Батюшка поднялся и подошел к постели.

— Это правда, старый? Ты правда на нас обиделся?

Старик задержал глаза на батюшке, потом молча перевел их по очереди на Ликсандру, меня и Иларию. Мы тоже молчали. Только снаружи дзенькала пила.

— Слышишь? — снова подступил к нему батюшка. — Это Василе. Василе вернулся. Принес для тебя сосну…

— Знает он про Василе, — перебила батюшку Илария. — Я ему еще утром сказала. Впустую.

Она отошла в сторону, закурила и, затянувшись, поглядела на нас с вымученной улыбкой.

— Я хотела как лучше. Думала: и старика утешу на старости лет, от маеты избавлю, и всему миру помогу. Бедность-то какая у нас…

Мы не понимали и смотрели на нее во все глаза. Илария вздохнула. Медленно отвернулась к окну.

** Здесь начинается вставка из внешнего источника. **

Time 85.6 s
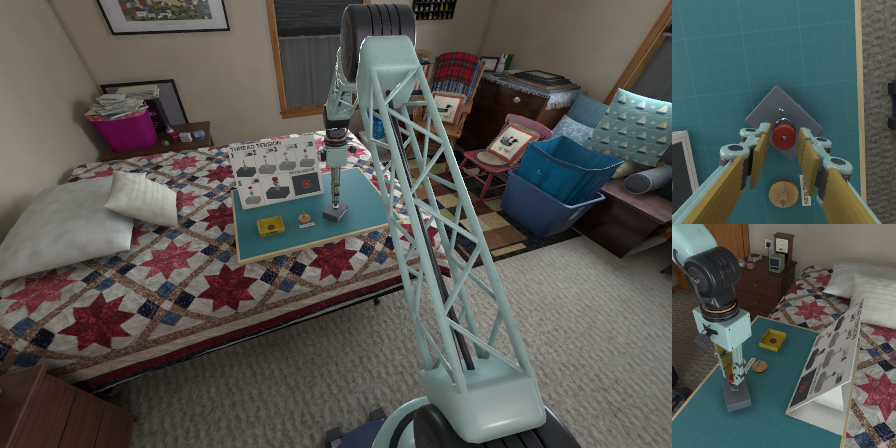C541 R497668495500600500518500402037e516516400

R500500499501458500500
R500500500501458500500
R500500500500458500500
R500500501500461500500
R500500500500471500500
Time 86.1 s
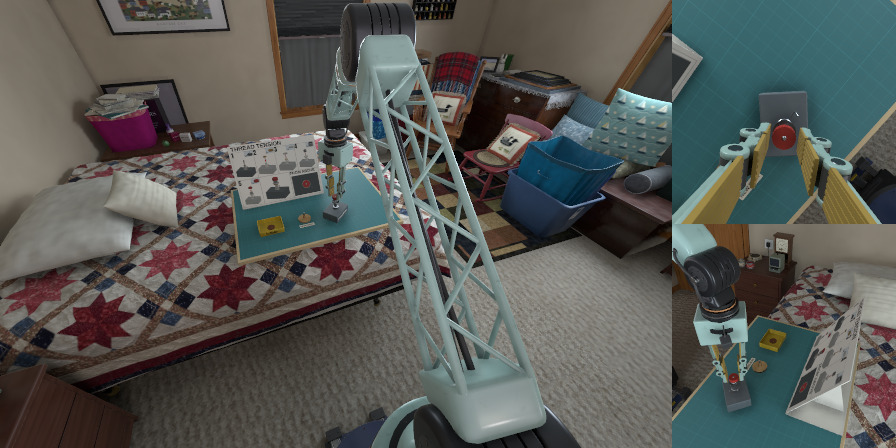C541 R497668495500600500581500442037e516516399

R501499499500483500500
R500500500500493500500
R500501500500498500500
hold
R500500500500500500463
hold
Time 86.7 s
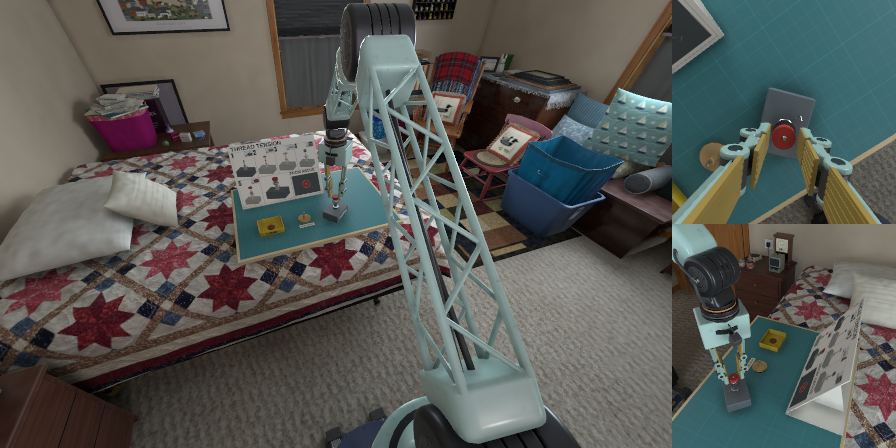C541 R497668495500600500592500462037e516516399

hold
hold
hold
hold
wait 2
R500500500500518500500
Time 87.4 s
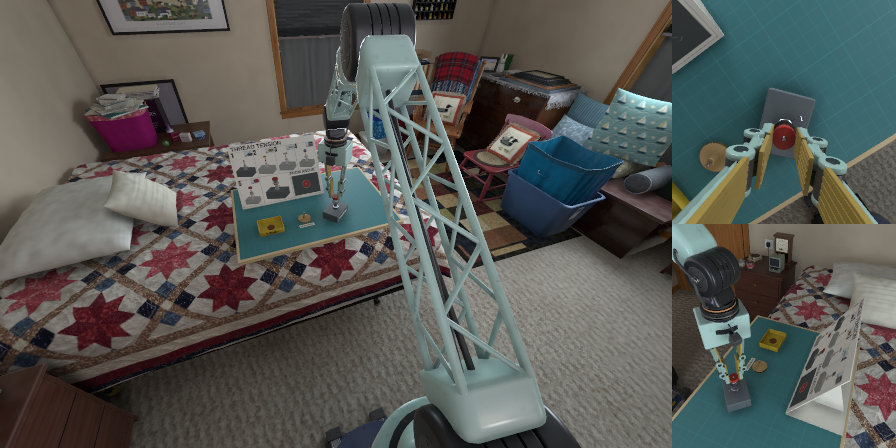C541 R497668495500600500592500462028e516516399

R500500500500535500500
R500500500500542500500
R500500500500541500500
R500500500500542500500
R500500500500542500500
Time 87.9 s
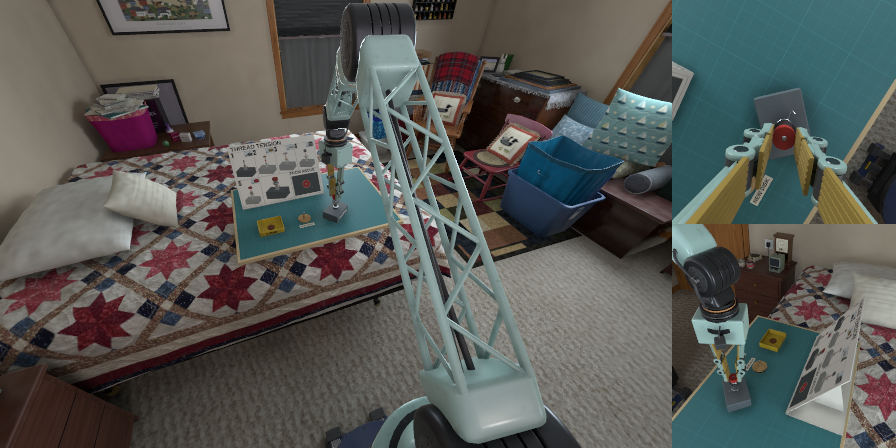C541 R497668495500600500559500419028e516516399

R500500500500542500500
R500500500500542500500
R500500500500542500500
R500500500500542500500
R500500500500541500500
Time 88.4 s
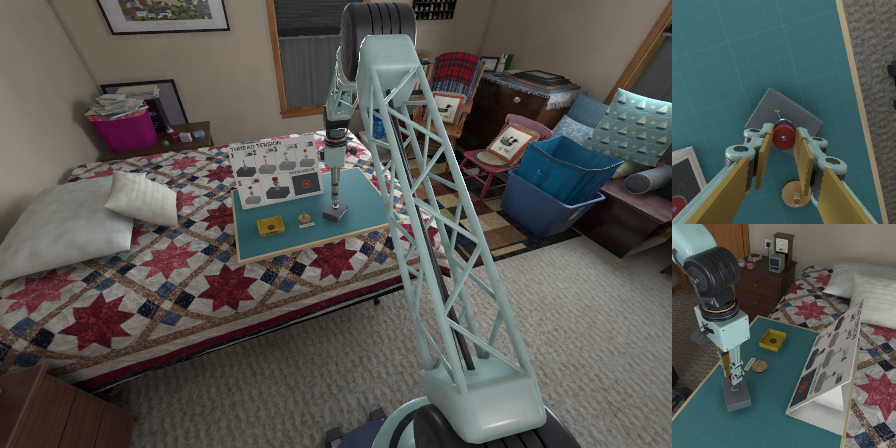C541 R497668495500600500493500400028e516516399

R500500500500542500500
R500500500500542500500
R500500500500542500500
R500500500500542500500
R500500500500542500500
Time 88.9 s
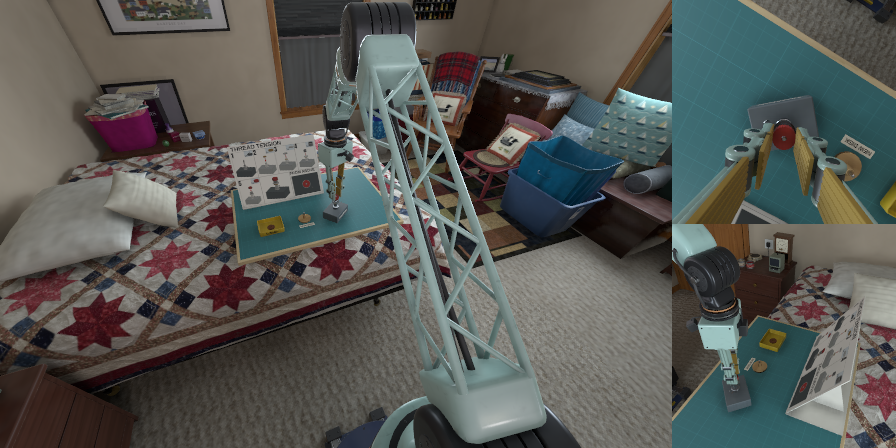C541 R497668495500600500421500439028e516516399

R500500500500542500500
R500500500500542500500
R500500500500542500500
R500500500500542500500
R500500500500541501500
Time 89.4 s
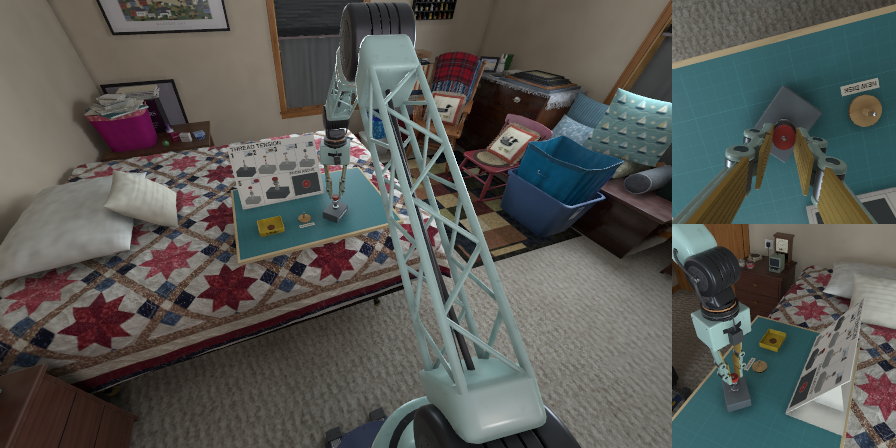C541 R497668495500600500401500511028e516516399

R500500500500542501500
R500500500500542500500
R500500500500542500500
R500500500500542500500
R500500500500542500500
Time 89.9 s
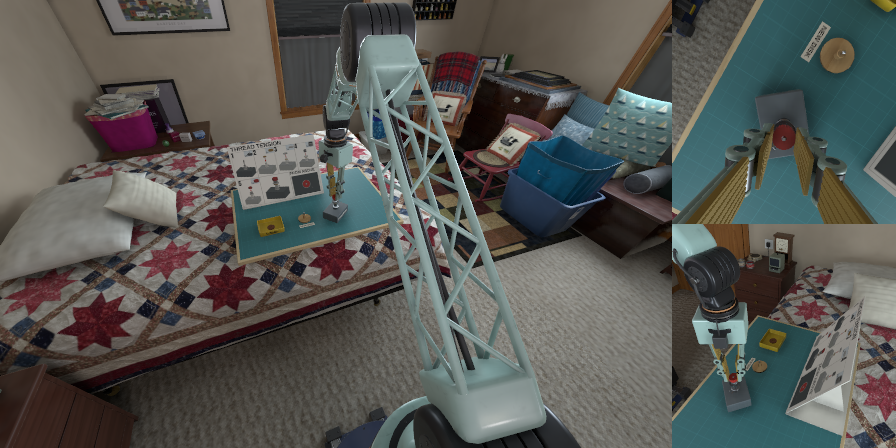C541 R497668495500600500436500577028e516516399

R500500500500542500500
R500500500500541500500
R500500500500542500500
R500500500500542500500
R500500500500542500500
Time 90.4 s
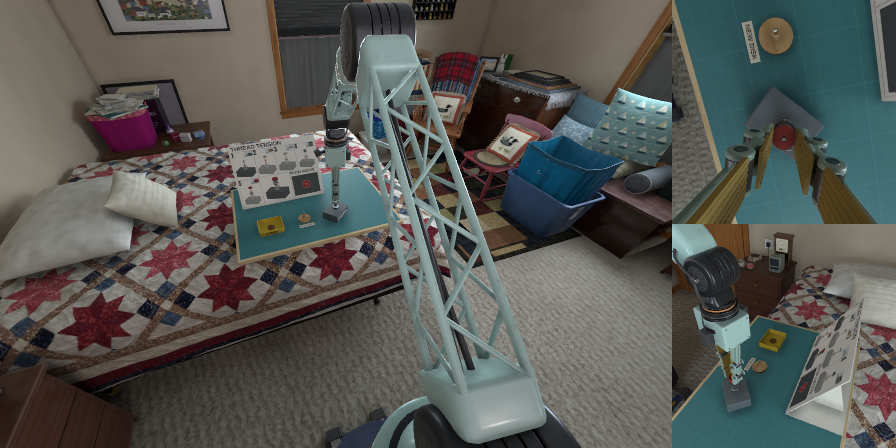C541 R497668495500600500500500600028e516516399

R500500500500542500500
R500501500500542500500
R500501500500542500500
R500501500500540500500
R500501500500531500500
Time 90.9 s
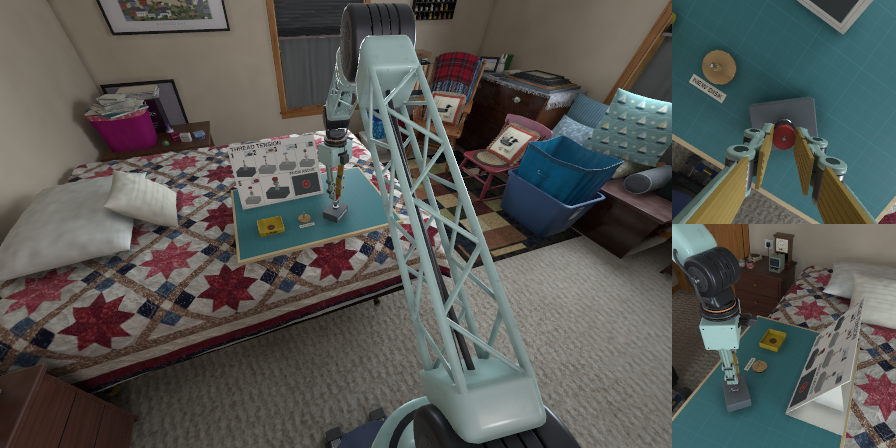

— Я вам тогда соврала, в Марьину ночь, что чую клад под лопатой. Но я хотела как лучше. Это были мои деньги, имела же я право разделить их на всех. Я их из Констанцы привезла, летом. — Она подошла ко мне, положила руку мне на плечо. — Ты только не подумай, Марин, что я у него была на содержании. Как на духу говорю, при батюшке. Как перед Господом Богом. Я греку не была сожительницей, ни ему и никому другому. У него внуки сгибли, вот он и позвал меня. «Я старик, — говорит, — и я один остался на этом свете. Прими от меня подарок, потому что ты росла в моем доме, пела и смеялась, и я вспоминал молодость. У меня эти деньги не последние, есть еще и дом, и земля, и есть кому меня похоронить. А про червонцы никто не знает. Спрячь их хорошенько…»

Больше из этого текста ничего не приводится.